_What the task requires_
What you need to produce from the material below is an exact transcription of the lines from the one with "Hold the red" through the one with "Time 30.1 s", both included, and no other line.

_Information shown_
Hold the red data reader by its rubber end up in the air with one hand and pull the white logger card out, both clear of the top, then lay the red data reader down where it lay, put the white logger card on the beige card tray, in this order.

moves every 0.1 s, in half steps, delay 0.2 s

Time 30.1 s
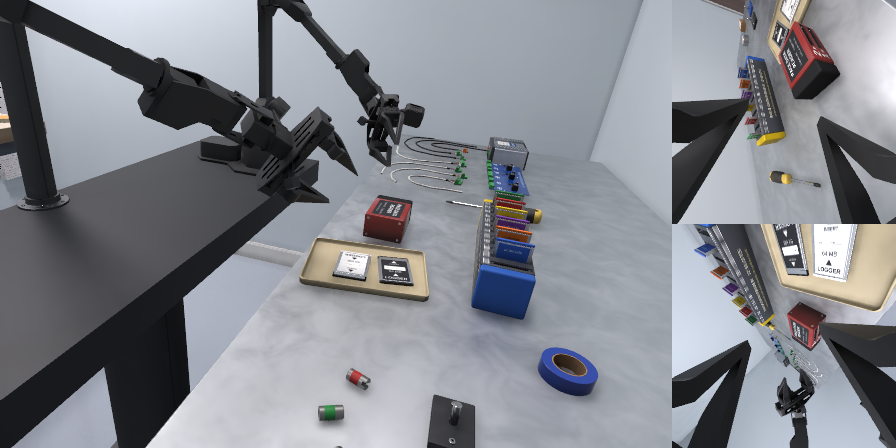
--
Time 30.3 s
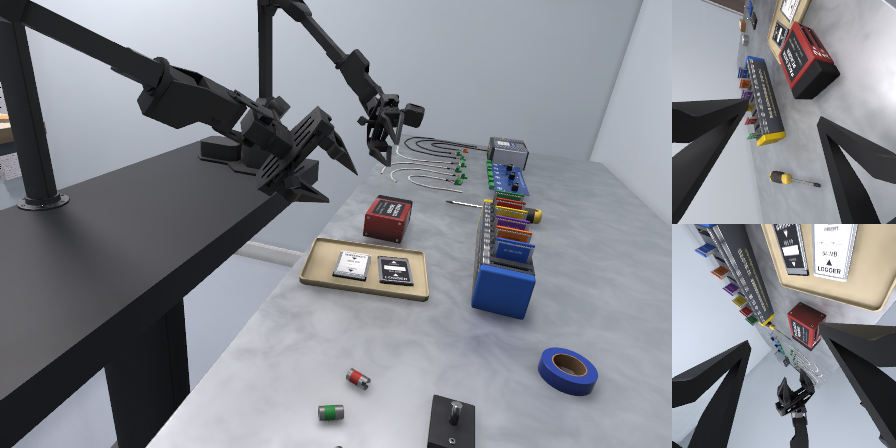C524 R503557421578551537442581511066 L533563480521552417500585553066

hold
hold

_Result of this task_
Hold the red data reader by its rubber end up in the air with one hand and pull the white logger card out, both clear of the top, then lay the red data reader down where it lay, put the white logger card on the beige card tray, in this order.

moves every 0.1 s, in half steps, delay 0.2 s

Time 30.1 s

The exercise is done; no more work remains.